The pressure of perfectionism is so hard to keep up with; and because I had good grades, the expectations I got from teachers and peers were set higher than I could reach. When getting anything lower than an A, it meant that I had made a mistake, that I was closer to being a failure each time. The transition from middle to high school had made it even worse because of the fact that grades now mattered even more than ever. 

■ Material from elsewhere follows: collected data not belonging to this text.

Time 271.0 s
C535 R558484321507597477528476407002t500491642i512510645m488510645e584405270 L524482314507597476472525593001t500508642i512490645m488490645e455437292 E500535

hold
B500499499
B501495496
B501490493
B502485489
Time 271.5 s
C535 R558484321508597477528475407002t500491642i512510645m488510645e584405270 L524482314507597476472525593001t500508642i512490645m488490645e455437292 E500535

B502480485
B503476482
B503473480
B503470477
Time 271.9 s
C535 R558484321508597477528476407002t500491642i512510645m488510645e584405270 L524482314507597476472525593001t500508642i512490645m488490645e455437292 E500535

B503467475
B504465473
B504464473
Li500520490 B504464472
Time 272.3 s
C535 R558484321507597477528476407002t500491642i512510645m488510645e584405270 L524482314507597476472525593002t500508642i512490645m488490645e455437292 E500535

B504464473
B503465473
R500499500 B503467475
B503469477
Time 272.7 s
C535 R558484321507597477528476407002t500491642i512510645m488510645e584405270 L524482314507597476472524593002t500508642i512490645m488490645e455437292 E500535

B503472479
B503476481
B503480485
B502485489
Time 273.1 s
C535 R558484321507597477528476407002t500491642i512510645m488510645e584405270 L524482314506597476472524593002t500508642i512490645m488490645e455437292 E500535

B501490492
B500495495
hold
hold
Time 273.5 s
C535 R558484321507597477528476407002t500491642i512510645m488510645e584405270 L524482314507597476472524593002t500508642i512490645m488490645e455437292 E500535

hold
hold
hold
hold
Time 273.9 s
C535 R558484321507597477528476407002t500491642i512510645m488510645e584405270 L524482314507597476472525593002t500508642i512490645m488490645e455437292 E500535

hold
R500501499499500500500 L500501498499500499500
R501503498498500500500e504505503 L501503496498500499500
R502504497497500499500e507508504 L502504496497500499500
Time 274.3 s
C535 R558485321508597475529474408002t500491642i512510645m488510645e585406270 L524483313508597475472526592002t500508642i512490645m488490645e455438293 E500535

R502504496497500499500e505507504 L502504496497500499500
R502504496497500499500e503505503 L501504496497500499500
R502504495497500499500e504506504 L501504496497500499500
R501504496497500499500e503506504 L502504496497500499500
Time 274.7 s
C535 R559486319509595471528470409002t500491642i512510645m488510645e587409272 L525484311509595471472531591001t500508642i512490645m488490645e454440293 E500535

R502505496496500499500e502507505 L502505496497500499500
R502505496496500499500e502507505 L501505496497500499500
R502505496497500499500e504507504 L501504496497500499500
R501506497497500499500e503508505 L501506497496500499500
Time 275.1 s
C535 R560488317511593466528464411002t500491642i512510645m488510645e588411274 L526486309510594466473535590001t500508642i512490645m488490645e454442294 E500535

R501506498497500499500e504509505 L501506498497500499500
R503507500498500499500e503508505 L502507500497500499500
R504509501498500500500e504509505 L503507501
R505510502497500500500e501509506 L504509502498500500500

I had cousins who graduated in 2020 from MHS, and my family expected me to be just as good, if not better, than them. They had been in honors classes, done summer school every year, had all A’s, and made it into great colleges. It took me until the first week of March this year to realize grades are not more important than just trying your best. I remember staring at my Powerschool grades, brightness all the way up, and my clock showing the time; 12:57 on a school night, looking at those grades, all the work I had put into them, just to see disappointment. It was just an A-, not a C or even a B, and then I realized that the only one disappointed by it was me. My parents were proud of me and my guidance counselor praised my good grades. These firm standards that I set for myself  to try to be perfect, and struggle to meet don’t make me feel good about grades, no matter how hard I try and how high the grades may be, they’re just never enough.

 Perfectionism affects so many students around me. It may help with achieving these high standards but lead to anxiety over small mistakes. I realize now that grades do not define me and this mindset that I had was hurting me more than it was helping. Now I can look at Powerschool and see a  B+ on my Dell laptop and not stress as much about it as I used to.